No verão de 1758, menos de três anos depois do grande terramoto que destruiu Lisboa, a população vive alarmada com o desaparecimento de sete raparigas cujos corpos nunca foram encontrados. Incomodado, Sebastião José de Carvalho e Melo, poderoso ministro do rei D. José, nomeia um recém-formado em Direito, Pina Manique, para investigar essas estranhas ocorrências.
No entanto, existem apenas vagas suspeitas sobre uns mercadores árabes. Para tentar acusá-los, Sebastião José dirige-se às masmorras da Torre de Belém para convencer Santamaria, um piloto de barcos, a auxiliá-lo na investigação, uma vez que o prisioneiro fala a língua dos árabes. A troco dessa ajuda, oferece-lhe a liberdade.
Santamaria recusa a proposta, até saber que uma das raparigas desaparecidas é a sua filha Assunção. É então que aceita ajudar na investigação, mergulhando numa cidade ainda atordoada pelo cataclismo. Nela, o piloto cruza-se com o seu filho Filipe, a antiga escrava Ester, o místico Abraão e o seu rival do passado, Hugh Gold, que em tempos disputou com ele o amor de Margarida, a paixão que Santamaria deseja agora rever.
De repente, Santamaria vê-se envolvido numa terrível conspiração, pois enquanto tenta encontrar a sua filha e desvendar os desaparecimentos, tem de evitar ser implicado no processo dos Távoras.

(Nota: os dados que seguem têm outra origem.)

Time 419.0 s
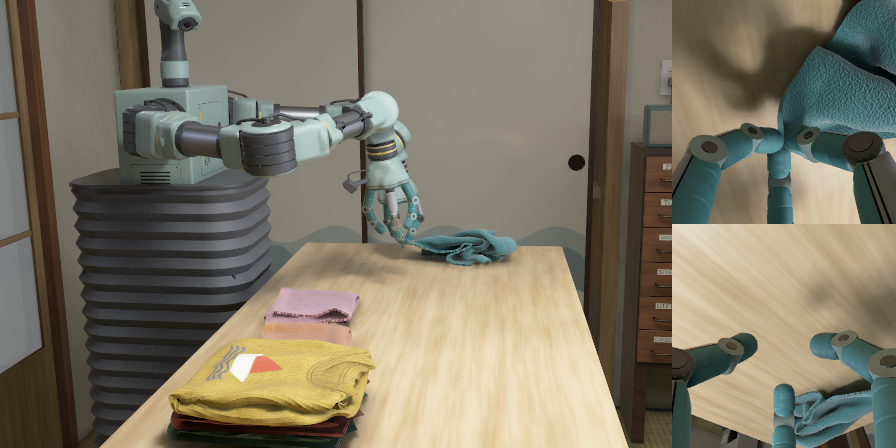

Numa Lisboa onde Sebastião José já começara a impor a sua lei de ferro, surge então esta história de amor de um pai pelos seus filhos e a sua simultânea tentativa de reencontrar a mulher por quem um dia se apaixonou.
Domingos Freitas do Amaral nasceu a 12 de Outubro de 1967, em Lisboa. Depois de se ter formado em Economia, pela Universidade Católica Portuguesa, e de ter feito um mestrado em Relações Internacionais, na Universidade de Colúmbia, em Nova Iorque, decidiu seguir a sua carreira como jornalista. Actualmente, é o director da revista Maxmen, desde o seu lançamento, em Março de 2001. Colabora também com o Diário Económico e a revista Grazia. Antes, trabalhou no jornal O Independente durante 11 anos, além de ter colaborado com outras publicações, como o Diário de Notícias, Grande Reportagem, City, Invista e Fortuna. Colaborou também com a Rádio Comercial e com a SIC. É casado, tem dois filhos - uma rapariga e um rapaz - e vive em Lisboa. Enquanto Salazar dormia...(2006) é o seu quarto livro de ficção publicado pela Casa das Letras, depois de Amor à Primeira Vista (1998), O Fanático do Sushi (2000) e Os Cavaleiros de São João Baptista (2004). Fonte:Webboom
“As Filhas do Terramoto” é a sequela de “Quando Lisboa Tremeu” e leva-nos de volta a uma Lisboa que ainda não recuperou do grande terramoto de 1755.
Desta vez, a história acompanha o desaparecimento de várias raparigas numa cidade ainda mergulhada no caos do pós-terramoto. Entre investigações, segredos e jogos de poder, o romance conduz-nos por uma Lisboa onde convivem medo, pobreza, reconstrução e tensão política.
Ao longo do livro, cruzamo-nos com algumas das figuras e acontecimentos mais marcantes da época — o crescimento do poder do Marquês de Pombal, a sombra da Inquisição e o ambiente cada vez mais tenso em torno da família Távora, num período que acabaria por conduzir a um dos episódios mais sombrios da história portuguesa.
Mas o que mais me conquistou foi a atmosfera. Lisboa não surge apenas como cenários, sente-se. Quase conseguimos caminhar por aquelas ruas ainda destruídas e perceber o peso daquela época.
Domingos Amaral tem uma escrita muito fluida e visual, que faz o livro avançar rapidamente sem perder o lado histórico. E quando um romance consegue despertar ainda mais vontade de conhecer a nossa própria história, já está a fazer alguma coisa bem.
Não é bem o meu estilo de literatura. Com demasiados palavrões que considero desneceessários e cenas fortes que me levaram a não o ler à noite. Uma história pouco consistente mas acima de tudo é o estilo de escrita com que não me identifico.